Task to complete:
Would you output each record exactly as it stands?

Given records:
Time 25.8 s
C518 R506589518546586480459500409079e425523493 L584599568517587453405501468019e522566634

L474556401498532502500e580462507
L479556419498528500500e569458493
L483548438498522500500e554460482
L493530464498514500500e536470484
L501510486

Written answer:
Time 25.8 s
C518 R506589518546586480459500409079e425523493 L584599568517587453405501468019e522566634

L474556401498532502500e580462507
L479556419498528500500e569458493
L483548438498522500500e554460482
L493530464498514500500e536470484
L501510486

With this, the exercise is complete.